Count Down - 12 Days

Everything is fine.  Everything is done.  All plans are in place. Consent paperwork is signed.  I am pre-admitted to the hospital. I have all the supplies for my completely miserable-on purpose-day before surgery by imbibing nothing but clear liquids all day and then grape flavored magnesium citrate at 5pm, followed by more liquid until midnight.  I may just set up my laptop in the bathroom after 5. 

I will be well cared for, and heavily medicated in the hospital.  I have all arrangements in place for after being discharged from the hospital. I have bought a week's worth of easy food for my husband and son to live on while I'm in the hospital, and then a week more at my Mom's house.  I have everything wrapped up at work.  I have nothing to worry about.

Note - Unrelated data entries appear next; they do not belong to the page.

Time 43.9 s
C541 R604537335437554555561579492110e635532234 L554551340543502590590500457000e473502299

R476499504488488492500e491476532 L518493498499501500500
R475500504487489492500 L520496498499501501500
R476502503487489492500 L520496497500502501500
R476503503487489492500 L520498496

So, why am I so anxious? 

I'll tell you why.  Because I'm scared to death something will happen to change my surgery date.  I'm worried I might get some kind of ailment in the next week that will cause me to have to wait.  I even worry that between now and then, while I'm en route someplace, that I will be involved in a car accident.  I'm worried that there will be some problem and they will have to forego the abdominoplasty part.  Crazy stuff.  I'm just worryin; somethin' terrible.

I am also worried about the reason for this whole ordeal.  The tumor, of course.  There is a tiny tiny chance that it is malignant. It is so tiny, in fact, that I try just to put the whole thing out of my mind.  I am 99% successful in that endeavor.

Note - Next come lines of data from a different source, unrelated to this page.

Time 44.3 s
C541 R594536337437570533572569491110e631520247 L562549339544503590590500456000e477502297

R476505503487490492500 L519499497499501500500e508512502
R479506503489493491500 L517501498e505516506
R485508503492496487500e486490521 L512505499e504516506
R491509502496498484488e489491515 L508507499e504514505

I am quite likely worrying about all those things because I have run out of things to do to prepare.  Getting ready is a lot easier than being ready and just waiting.  So, every day, I go over, either in my  mind, or on paper, all the things I have to do.  There ARE a few things left.  I need to buy some Gas-X.  I have to take two the morning of surgery. 

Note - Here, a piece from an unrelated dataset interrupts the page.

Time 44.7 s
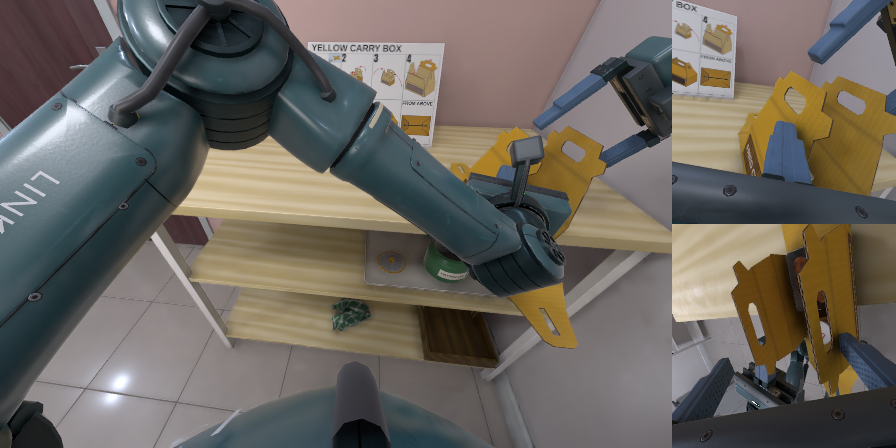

I need to buy Milk, Cereal, PopTarts.  You know, for the boys.  I need to make arrangements for Riley while Michael is with me in the hospital.  I need to pack for mom's house.  I need to get grandma's walker over to mom's so I can get around without hurting myself. I need to come up with some kind of armor for when I get home with my rambunctious son and two large dogs.  If anyone has any ideas on that subject, please share.

Everything will be fine.  Everything will be fine.  Everything will be fine!